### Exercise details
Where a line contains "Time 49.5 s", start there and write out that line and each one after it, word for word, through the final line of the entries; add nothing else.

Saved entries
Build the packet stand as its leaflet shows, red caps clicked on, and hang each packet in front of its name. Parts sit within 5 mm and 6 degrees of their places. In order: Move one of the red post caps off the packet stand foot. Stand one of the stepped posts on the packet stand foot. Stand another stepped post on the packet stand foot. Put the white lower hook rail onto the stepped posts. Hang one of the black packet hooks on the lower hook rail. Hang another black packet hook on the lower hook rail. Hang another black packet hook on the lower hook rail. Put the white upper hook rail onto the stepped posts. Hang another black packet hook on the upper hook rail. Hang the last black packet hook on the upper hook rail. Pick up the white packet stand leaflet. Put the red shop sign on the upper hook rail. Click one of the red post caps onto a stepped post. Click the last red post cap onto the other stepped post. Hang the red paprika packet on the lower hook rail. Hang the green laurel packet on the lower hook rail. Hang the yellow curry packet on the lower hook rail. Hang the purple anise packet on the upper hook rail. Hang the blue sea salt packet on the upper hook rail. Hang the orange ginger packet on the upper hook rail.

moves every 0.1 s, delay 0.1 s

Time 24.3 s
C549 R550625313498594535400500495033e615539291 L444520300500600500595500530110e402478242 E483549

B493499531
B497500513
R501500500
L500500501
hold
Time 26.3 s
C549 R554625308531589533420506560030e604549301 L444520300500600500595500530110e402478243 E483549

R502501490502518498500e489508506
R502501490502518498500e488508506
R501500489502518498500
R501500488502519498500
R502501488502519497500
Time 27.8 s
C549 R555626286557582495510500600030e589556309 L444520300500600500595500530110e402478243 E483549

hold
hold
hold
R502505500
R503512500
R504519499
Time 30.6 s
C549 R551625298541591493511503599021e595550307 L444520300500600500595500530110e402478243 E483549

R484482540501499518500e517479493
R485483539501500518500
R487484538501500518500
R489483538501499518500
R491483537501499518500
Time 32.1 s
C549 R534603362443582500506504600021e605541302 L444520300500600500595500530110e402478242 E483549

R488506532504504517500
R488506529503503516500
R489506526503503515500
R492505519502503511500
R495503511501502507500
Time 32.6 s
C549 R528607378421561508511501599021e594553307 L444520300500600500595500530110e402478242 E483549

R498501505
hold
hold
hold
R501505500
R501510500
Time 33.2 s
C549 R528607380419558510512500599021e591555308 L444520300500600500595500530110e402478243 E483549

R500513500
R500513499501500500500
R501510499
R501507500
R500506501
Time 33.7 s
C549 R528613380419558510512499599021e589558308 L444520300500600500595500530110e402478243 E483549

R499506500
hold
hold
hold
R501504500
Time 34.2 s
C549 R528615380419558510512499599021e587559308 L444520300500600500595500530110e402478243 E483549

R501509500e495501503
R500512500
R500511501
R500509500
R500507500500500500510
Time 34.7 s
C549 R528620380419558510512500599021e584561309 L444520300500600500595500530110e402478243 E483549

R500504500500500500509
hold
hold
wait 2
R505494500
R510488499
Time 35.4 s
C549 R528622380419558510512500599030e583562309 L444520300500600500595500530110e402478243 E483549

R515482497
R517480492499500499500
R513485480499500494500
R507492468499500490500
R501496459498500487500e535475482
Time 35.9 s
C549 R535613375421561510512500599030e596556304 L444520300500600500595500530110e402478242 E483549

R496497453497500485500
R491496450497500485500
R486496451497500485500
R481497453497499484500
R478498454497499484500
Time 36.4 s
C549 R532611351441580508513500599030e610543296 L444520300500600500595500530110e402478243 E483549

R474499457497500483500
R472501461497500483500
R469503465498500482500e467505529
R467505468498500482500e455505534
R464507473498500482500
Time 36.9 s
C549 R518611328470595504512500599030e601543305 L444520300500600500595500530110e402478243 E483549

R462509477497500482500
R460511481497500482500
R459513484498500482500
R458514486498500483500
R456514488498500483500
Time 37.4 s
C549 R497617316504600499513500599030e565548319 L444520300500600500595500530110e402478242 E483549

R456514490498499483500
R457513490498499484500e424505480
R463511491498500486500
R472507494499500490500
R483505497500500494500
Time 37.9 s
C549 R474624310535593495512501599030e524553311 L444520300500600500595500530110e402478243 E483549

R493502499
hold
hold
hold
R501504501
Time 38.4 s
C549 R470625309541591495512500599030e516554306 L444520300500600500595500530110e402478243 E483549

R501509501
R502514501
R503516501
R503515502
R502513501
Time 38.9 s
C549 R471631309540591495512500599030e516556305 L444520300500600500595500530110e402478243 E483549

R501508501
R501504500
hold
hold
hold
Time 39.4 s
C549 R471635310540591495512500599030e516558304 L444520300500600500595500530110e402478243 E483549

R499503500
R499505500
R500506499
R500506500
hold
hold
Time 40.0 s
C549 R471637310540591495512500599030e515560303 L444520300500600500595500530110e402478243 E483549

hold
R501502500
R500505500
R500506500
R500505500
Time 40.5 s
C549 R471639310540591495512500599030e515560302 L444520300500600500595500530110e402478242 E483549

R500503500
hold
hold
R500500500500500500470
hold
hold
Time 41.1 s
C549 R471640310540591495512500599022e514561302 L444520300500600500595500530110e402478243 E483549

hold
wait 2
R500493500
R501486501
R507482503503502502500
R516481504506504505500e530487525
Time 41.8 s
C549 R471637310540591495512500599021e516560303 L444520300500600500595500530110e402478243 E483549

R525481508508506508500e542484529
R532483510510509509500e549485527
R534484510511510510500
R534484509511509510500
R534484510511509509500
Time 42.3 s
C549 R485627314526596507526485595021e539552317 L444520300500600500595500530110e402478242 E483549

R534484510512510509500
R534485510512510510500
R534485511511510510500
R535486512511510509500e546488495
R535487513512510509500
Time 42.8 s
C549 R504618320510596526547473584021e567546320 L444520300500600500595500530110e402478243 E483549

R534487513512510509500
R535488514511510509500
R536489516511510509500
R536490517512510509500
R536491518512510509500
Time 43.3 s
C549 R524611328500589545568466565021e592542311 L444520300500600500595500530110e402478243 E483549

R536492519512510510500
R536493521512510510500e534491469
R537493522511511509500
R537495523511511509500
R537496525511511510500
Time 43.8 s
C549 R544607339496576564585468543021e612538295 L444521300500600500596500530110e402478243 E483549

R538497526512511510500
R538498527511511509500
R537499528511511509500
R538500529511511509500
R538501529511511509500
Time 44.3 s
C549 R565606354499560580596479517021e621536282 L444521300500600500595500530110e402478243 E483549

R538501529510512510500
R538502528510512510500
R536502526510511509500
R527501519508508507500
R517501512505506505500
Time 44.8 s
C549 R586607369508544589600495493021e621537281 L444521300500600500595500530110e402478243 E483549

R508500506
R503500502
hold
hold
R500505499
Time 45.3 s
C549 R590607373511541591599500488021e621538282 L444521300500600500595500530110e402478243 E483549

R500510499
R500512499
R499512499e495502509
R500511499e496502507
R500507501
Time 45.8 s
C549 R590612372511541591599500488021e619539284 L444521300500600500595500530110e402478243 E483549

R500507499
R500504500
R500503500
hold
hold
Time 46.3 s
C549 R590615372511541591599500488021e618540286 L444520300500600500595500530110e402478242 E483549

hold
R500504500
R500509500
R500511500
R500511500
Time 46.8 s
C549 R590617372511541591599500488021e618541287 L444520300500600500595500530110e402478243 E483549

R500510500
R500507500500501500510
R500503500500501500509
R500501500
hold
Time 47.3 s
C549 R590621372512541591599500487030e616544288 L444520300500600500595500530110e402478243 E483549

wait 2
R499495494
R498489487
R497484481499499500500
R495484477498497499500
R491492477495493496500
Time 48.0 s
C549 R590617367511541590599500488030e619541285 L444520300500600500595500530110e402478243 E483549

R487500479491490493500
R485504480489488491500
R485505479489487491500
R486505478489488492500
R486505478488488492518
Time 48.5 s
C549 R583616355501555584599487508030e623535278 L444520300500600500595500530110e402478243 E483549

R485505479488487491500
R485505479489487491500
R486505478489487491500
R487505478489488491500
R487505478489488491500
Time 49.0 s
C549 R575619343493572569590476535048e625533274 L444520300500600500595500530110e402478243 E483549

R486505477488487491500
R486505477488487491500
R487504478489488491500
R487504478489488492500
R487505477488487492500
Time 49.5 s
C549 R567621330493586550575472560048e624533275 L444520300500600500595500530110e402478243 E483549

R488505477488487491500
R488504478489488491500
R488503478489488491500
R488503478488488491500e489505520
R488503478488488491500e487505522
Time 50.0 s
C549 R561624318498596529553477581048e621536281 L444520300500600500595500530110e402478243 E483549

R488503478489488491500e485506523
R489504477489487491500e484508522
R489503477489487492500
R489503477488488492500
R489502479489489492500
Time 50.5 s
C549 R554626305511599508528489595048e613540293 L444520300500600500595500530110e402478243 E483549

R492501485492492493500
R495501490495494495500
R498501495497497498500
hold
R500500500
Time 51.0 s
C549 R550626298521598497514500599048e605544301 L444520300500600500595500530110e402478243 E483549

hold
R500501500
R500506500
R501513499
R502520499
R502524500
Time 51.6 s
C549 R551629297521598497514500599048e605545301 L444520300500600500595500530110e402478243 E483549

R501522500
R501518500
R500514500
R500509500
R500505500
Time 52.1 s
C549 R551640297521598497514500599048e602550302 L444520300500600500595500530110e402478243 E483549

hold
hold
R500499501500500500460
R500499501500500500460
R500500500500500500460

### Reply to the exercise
Time 49.5 s
C549 R567621330493586550575472560048e624533275 L444520300500600500595500530110e402478243 E483549

R488505477488487491500
R488504478489488491500
R488503478489488491500
R488503478488488491500e489505520
R488503478488488491500e487505522
Time 50.0 s
C549 R561624318498596529553477581048e621536281 L444520300500600500595500530110e402478243 E483549

R488503478489488491500e485506523
R489504477489487491500e484508522
R489503477489487492500
R489503477488488492500
R489502479489489492500
Time 50.5 s
C549 R554626305511599508528489595048e613540293 L444520300500600500595500530110e402478243 E483549

R492501485492492493500
R495501490495494495500
R498501495497497498500
hold
R500500500
Time 51.0 s
C549 R550626298521598497514500599048e605544301 L444520300500600500595500530110e402478243 E483549

hold
R500501500
R500506500
R501513499
R502520499
R502524500
Time 51.6 s
C549 R551629297521598497514500599048e605545301 L444520300500600500595500530110e402478243 E483549

R501522500
R501518500
R500514500
R500509500
R500505500
Time 52.1 s
C549 R551640297521598497514500599048e602550302 L444520300500600500595500530110e402478243 E483549

hold
hold
R500499501500500500460
R500499501500500500460
R500500500500500500460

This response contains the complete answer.